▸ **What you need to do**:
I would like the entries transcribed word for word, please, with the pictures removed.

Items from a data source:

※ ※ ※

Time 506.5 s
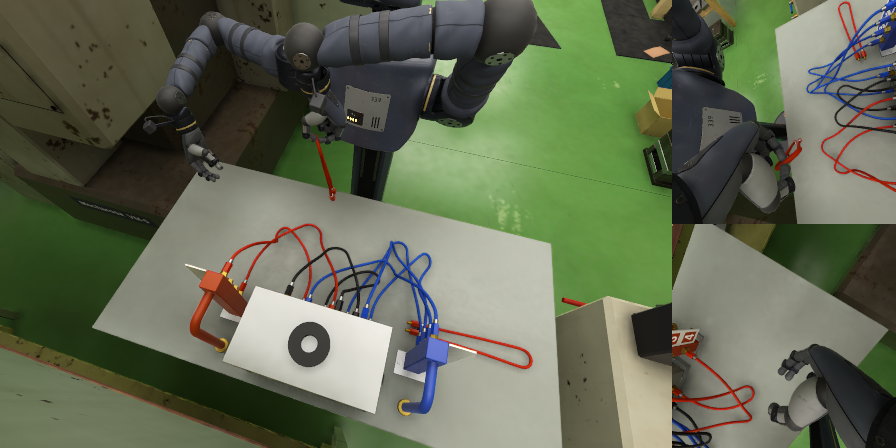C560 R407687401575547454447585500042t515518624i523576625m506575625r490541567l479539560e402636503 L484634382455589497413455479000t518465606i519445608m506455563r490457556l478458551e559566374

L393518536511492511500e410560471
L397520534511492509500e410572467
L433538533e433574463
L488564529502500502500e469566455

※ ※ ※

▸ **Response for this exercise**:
Time 506.5 s
C560 R407687401575547454447585500042t515518624i523576625m506575625r490541567l479539560e402636503 L484634382455589497413455479000t518465606i519445608m506455563r490457556l478458551e559566374

L393518536511492511500e410560471
L397520534511492509500e410572467
L433538533e433574463
L488564529502500502500e469566455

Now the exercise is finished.